Профессор высказал предположение, что дух, обитающий в мертвом теле или предмете, — из мира демонов, — продолжает Ланни и морщится от отвращения. — Предполагается, что демон должен исполнить чью-то просьбу. Больше я слушать не смогла и с тех пор прекратила поиск объяснений.
Они сидят молча и смотрят на улицу. Их номер — на двенадцатом этаже. Под окнами — сетка, через которую видны плавно едущие по проспекту машины. Сквозь тучи пробиваются лучи утреннего солнца. Ложечки и серебряная ваза вспыхивают огнем. Все вокруг белое, серебряное, стеклянное, стерильное, а все, о чем они говорят, — мрак, смерть — кажется таким далеким, за много миллионов миль отсюда.
Люк берет сигарету, крутит ее в пальцах и откладывает, так и не закурив.
— Итак, ты бросила Адера, замуровав его в подвале особняка. И ты ни разу не возвращалась проверить… не удалось ли ему выбраться?

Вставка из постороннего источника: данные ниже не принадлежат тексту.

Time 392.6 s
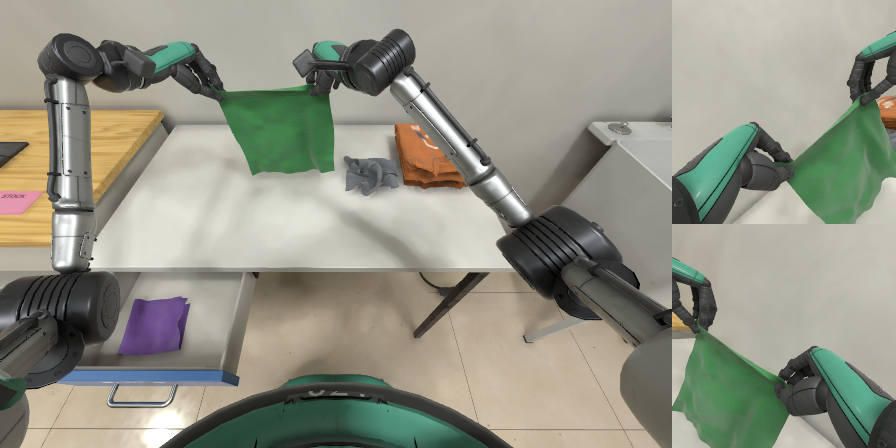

— Безусловно, я волновалась и боялась, что он сумеет обрести свободу, — говорит Ланни, еле заметно кивнув. — Но чувство нашей соединенности с ним исчезло. Я возвращалась в Бостон раз-другой — понимаешь, я ужасно боялась того, что там увижу… но дом стоял на месте. Очень долгое время он использовался под жилье. Я ходила вокруг квартала, пытаясь ощутить присутствие Адера. И ничего не чувствовала. Потом, через какое-то время, я приехала в Бостон еще раз и обнаружила, что особняк приобрело похоронное бюро. А времена в городе были не самые удачные в финансовом отношении. Я пыталась представить себе помещения, где бальзамируют трупы — в подвале, в считаных метрах от того места, где замурован Адер. Я ни в чем не могла быть уверена… — Ланни гасит на ладони выкуренную сигарету и тут же закуривает другую. — В общем, я попросила своего юриста связаться с хозяевами похоронного бюро и предложить его выкупить. Как я уже сказала, в ту пору бушевал финансовый кризис. Я предложила цену выше той, на которую могли надеяться владельцы дома в обозримом будущем… Они согласились.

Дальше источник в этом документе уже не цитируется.